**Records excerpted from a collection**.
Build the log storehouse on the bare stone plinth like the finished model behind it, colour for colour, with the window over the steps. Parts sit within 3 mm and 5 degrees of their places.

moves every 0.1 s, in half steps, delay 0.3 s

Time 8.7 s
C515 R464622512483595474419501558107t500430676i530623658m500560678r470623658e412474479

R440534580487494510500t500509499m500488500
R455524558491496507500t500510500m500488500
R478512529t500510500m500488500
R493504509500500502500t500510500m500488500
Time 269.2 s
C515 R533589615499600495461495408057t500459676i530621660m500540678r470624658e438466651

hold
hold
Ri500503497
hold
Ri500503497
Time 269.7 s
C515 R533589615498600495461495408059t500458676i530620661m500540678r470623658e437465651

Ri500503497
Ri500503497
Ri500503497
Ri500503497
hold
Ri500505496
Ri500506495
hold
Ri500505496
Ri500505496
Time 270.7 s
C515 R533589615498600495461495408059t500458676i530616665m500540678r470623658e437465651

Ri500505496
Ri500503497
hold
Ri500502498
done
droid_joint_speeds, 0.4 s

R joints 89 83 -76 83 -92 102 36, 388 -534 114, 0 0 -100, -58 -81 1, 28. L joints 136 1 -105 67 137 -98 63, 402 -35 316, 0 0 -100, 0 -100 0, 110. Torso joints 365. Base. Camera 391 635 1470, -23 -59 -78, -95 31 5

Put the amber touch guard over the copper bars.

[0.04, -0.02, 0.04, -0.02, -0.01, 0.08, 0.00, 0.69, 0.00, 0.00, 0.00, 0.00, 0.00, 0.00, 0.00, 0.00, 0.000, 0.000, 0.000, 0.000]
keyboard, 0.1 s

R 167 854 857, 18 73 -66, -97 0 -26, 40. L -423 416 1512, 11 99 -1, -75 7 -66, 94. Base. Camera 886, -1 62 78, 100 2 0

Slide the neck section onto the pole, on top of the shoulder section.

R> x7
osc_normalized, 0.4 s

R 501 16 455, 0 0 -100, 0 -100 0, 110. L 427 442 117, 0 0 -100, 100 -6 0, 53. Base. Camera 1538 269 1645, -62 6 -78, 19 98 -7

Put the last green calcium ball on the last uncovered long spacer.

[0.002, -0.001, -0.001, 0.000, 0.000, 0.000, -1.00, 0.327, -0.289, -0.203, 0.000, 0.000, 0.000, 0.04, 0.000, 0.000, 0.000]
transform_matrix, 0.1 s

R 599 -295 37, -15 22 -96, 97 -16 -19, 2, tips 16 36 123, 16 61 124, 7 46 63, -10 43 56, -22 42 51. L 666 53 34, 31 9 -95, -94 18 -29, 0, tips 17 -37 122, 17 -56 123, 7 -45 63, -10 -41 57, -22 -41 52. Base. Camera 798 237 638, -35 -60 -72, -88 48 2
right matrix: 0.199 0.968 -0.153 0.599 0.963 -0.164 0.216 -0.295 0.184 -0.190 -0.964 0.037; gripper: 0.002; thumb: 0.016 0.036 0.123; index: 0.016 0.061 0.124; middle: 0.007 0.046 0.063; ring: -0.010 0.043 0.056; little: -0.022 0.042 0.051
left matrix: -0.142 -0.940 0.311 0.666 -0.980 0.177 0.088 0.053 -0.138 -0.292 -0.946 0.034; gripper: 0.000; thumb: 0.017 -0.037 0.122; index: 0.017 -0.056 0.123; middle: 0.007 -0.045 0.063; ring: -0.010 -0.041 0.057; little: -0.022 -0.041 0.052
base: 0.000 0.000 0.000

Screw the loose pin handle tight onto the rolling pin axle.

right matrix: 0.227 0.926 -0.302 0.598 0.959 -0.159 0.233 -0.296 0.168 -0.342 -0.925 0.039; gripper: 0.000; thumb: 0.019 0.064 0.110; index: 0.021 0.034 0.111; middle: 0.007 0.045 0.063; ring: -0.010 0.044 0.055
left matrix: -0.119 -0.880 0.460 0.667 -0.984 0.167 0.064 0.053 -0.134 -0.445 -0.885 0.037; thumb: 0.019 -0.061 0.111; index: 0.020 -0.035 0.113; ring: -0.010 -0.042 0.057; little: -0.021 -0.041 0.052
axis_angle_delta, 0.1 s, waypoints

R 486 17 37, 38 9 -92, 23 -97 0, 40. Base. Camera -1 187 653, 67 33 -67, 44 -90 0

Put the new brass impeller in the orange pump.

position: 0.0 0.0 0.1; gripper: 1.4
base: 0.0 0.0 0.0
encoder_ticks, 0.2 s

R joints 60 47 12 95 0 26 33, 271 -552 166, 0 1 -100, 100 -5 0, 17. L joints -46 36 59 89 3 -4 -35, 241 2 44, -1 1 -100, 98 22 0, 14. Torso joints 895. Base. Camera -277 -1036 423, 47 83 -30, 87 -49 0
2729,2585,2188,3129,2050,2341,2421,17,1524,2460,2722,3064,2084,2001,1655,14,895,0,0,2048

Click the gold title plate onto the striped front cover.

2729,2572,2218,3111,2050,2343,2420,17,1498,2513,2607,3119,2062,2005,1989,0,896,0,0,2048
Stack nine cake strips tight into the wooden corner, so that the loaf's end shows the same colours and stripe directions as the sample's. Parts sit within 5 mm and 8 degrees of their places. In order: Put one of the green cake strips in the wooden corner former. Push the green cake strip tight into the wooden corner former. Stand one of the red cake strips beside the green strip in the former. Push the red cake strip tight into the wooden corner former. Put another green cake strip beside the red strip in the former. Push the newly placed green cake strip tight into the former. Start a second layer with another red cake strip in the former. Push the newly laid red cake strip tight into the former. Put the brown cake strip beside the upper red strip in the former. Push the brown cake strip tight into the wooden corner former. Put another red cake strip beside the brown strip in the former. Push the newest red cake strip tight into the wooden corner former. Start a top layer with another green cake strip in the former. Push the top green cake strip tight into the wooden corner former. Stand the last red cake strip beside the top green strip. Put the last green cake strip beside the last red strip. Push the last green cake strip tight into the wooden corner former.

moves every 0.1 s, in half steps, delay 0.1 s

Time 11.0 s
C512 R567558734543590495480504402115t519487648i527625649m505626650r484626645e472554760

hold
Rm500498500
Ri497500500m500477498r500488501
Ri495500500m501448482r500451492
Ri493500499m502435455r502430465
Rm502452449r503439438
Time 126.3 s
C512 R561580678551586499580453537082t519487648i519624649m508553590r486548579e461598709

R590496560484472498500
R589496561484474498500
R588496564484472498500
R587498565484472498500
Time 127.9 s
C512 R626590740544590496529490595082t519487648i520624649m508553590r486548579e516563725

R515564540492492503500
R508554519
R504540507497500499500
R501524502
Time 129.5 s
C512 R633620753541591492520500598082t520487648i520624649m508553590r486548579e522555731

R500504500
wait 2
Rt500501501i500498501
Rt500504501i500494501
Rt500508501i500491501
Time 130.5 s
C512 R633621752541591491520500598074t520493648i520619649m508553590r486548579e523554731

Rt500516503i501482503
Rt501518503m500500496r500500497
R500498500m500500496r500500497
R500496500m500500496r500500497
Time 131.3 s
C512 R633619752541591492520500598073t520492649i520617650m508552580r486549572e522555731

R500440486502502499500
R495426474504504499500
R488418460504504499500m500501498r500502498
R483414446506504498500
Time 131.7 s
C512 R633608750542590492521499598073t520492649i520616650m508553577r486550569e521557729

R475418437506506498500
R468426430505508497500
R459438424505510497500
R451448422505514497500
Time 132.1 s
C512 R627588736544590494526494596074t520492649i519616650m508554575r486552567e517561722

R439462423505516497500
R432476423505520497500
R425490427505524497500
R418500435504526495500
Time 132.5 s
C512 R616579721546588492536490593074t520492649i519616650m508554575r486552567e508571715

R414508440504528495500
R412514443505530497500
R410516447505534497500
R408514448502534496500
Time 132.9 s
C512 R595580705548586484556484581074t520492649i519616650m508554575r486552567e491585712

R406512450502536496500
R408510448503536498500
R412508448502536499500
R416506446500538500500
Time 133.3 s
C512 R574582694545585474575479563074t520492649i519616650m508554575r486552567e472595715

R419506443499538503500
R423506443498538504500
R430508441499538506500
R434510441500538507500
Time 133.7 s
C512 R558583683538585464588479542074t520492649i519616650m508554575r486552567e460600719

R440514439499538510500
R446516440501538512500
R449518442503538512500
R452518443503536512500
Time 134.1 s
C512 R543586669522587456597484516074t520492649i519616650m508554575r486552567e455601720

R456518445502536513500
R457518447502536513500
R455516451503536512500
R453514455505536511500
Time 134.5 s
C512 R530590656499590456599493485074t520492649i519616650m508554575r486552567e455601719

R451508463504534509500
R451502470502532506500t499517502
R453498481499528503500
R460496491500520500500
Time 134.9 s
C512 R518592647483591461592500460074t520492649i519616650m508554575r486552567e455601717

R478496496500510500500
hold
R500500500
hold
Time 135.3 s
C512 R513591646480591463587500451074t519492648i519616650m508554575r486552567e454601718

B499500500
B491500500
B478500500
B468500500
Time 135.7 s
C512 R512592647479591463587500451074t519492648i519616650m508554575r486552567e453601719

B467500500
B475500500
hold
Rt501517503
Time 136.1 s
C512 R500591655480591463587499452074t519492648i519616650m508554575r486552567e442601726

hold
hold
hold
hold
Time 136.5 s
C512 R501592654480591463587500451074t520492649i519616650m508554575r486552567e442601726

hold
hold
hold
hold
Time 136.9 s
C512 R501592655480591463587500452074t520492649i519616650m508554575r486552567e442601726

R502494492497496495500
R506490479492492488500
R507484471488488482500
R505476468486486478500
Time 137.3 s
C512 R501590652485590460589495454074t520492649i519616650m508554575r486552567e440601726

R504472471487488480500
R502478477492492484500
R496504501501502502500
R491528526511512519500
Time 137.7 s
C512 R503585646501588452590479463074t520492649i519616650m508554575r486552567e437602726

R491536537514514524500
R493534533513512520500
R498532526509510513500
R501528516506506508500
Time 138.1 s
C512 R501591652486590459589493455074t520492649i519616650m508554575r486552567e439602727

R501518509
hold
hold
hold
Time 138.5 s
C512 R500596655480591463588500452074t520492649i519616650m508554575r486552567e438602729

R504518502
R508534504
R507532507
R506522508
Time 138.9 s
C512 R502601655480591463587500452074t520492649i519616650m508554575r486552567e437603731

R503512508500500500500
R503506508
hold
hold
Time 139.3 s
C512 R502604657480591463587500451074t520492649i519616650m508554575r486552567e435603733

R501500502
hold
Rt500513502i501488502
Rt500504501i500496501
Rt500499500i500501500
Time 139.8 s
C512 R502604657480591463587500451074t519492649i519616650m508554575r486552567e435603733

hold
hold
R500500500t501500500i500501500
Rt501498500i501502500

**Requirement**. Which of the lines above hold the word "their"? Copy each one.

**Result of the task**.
Build the log storehouse on the bare stone plinth like the finished model behind it, colour for colour, with the window over the steps. Parts sit within 3 mm and 5 degrees of their places.
Stack nine cake strips tight into the wooden corner, so that the loaf's end shows the same colours and stripe directions as the sample's. Parts sit within 5 mm and 8 degrees of their places. In order: Put one of the green cake strips in the wooden corner former. Push the green cake strip tight into the wooden corner former. Stand one of the red cake strips beside the green strip in the former. Push the red cake strip tight into the wooden corner former. Put another green cake strip beside the red strip in the former. Push the newly placed green cake strip tight into the former. Start a second layer with another red cake strip in the former. Push the newly laid red cake strip tight into the former. Put the brown cake strip beside the upper red strip in the former. Push the brown cake strip tight into the wooden corner former. Put another red cake strip beside the brown strip in the former. Push the newest red cake strip tight into the wooden corner former. Start a top layer with another green cake strip in the former. Push the top green cake strip tight into the wooden corner former. Stand the last red cake strip beside the top green strip. Put the last green cake strip beside the last red strip. Push the last green cake strip tight into the wooden corner former.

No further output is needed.